I think we should remember that outer space is dark by nature because it lacks atmosphere and the light has no way to spread and create that feeling of being surrounded by light that is so familiar to us.
It is important-critical we might say- not to forget that when talking of Genesis and, obviously, of the Bible, we are usually in the area of religion. Therefore the text tries to leave -at all times-religious teachings to those who read it, as that's the main reason of all these writingsī existence: to lead man in his spiritual journey.
At last, when the time of the creation of man comes, he says: "Let us make man in Our image, according to Our likeness; and let them rule over the fish of the sea ...". Behold the most accurate reference of man as Godīs representative stand before what was created on earth; that he will command about animals and plants, and that this allocation entails the enormous responsibility of caring for them.

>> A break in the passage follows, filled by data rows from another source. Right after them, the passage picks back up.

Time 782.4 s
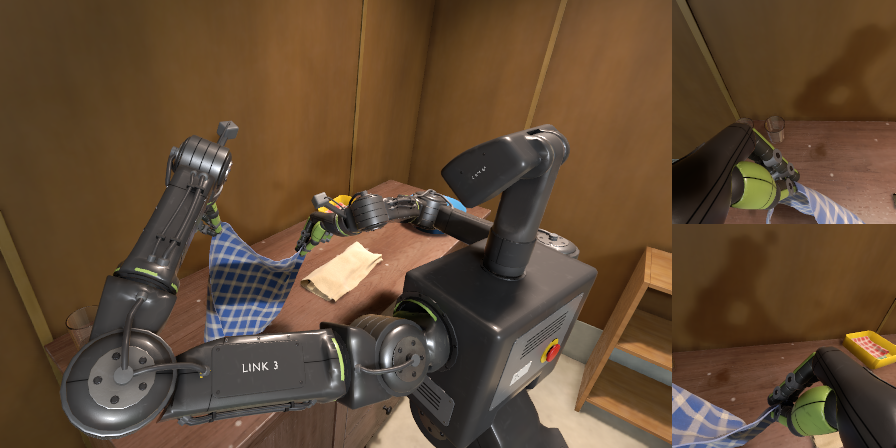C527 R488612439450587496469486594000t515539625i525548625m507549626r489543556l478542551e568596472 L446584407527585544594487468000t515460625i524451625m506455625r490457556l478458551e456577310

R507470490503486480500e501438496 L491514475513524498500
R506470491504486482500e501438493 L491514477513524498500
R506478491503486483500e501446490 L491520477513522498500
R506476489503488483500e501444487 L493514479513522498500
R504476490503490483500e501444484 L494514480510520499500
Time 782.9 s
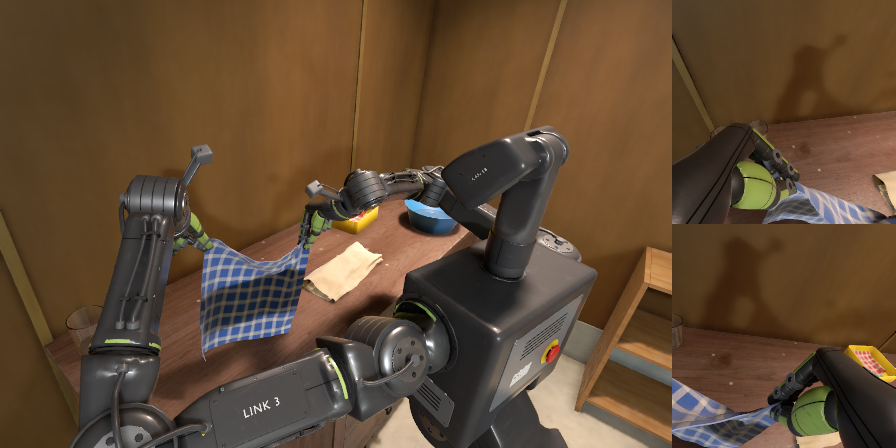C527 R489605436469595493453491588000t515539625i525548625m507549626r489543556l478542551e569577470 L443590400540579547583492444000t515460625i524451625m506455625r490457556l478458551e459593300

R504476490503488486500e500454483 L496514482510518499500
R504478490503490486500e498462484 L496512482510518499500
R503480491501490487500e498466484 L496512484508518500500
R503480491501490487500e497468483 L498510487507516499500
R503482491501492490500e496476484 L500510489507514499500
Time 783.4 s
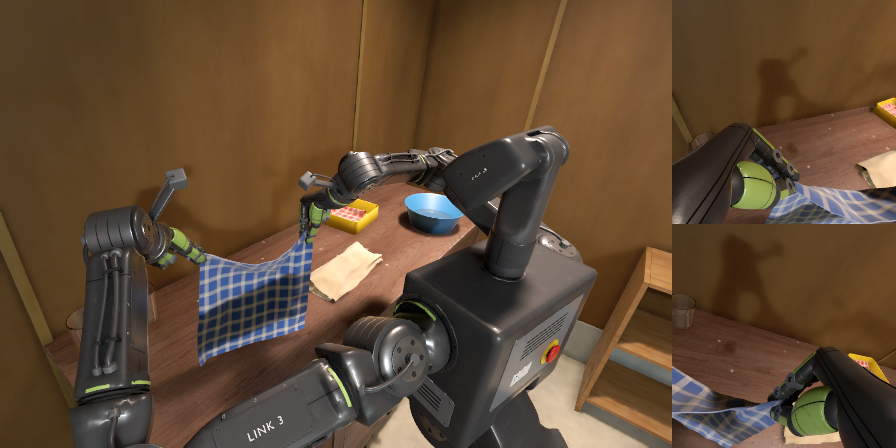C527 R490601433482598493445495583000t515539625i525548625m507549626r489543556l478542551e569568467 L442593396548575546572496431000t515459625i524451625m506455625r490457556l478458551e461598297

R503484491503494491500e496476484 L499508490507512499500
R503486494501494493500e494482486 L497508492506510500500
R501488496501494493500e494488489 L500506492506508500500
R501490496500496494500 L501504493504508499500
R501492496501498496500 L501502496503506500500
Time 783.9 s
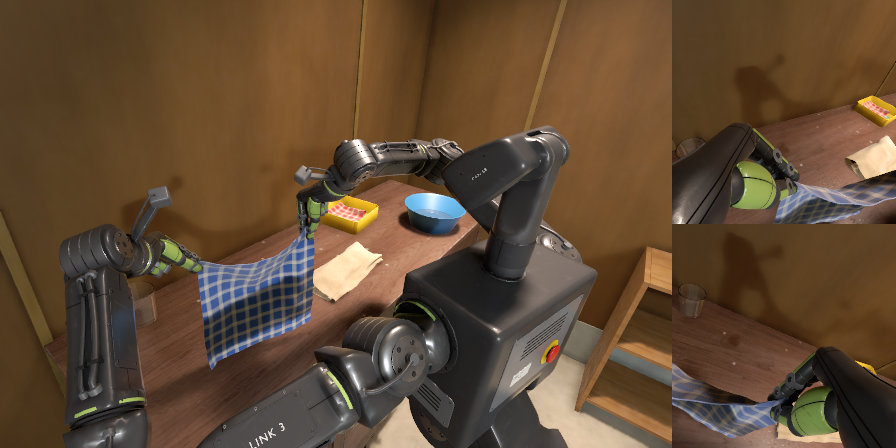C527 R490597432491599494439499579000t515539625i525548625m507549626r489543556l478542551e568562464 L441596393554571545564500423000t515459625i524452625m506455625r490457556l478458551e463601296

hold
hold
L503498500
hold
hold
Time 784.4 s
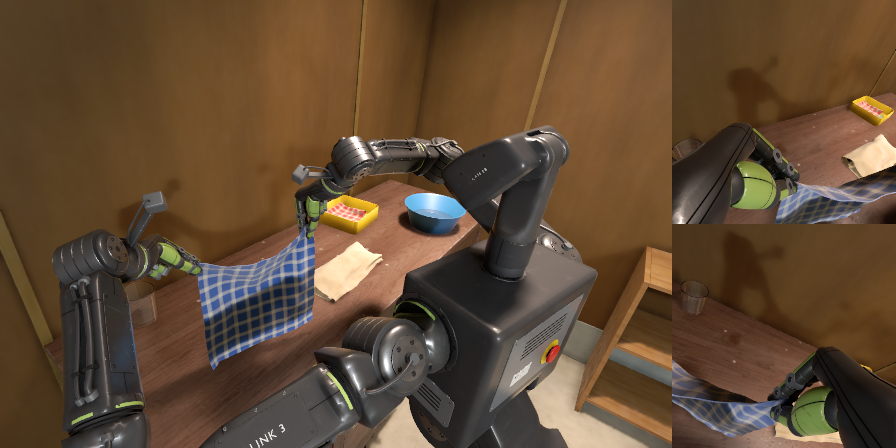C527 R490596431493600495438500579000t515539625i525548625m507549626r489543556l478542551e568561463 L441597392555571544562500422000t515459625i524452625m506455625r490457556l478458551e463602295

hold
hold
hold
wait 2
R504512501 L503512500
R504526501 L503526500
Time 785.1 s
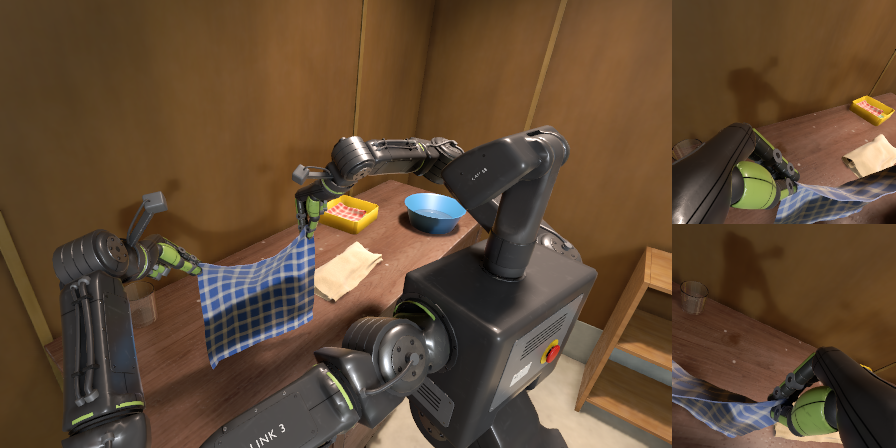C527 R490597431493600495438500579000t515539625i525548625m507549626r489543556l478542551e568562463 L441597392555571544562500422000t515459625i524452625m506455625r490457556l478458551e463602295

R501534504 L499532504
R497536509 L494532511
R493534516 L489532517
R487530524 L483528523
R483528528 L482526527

I happened to find people who, mistaking this paragraph, feel entitled to do anything to animals and plants because "God sent them" ...!? The famous "power" It is clear that we can misinterpret sacred texts and adapt them to our interests or needs as we see fit, but we should not do so.
God is above all a merciful and loving father, and nowhere does He give the mandate that we can mistreat animals or subjugate others; quite the opposite. Just read the teachings of Jesus and His exhortations: "Love your neighbor as yourself", "forgive seventy times seven." In fact, we should not overlook His intention that sustenance should be vegetarian, as the hagiographer remarks: "Look, to you I give all the seed-bearing plants everywhere on the surface of the earth, and all the trees with seed-bearing fruit; this will be your food. And to all the wild animals, all the birds of heaven and all the living creatures that creep along the ground, I give all the foliage of the plants as their food ". In this paragraph it is clear the intention to convey the idea, indication or teaching that -as plants are there for sustenance- man must protect and respect all animal life.
Undoubtedly man, being intelligent, can make that discrimination -discrimination that animals are unable to perform. However, after the flood we feel that God is resigned to the view that it is too much to ask, "Never again will I curse the earth because of human beings, because their heart contrives evil from their infancy. Never again will I strike down every living thing as I have done "(Genesis 8:21), and thereafter He allows them to eat animals (Genesis 9:1-5).
Well, beyond what we have for lunch, it is interesting to notice that God is presented in the Bible as a loving, merciful father who gives up His designs or renews them depending on the struggles with His children, with this Humanity, with His obstinate chosen people, as we read throughout the Old Testament more than once.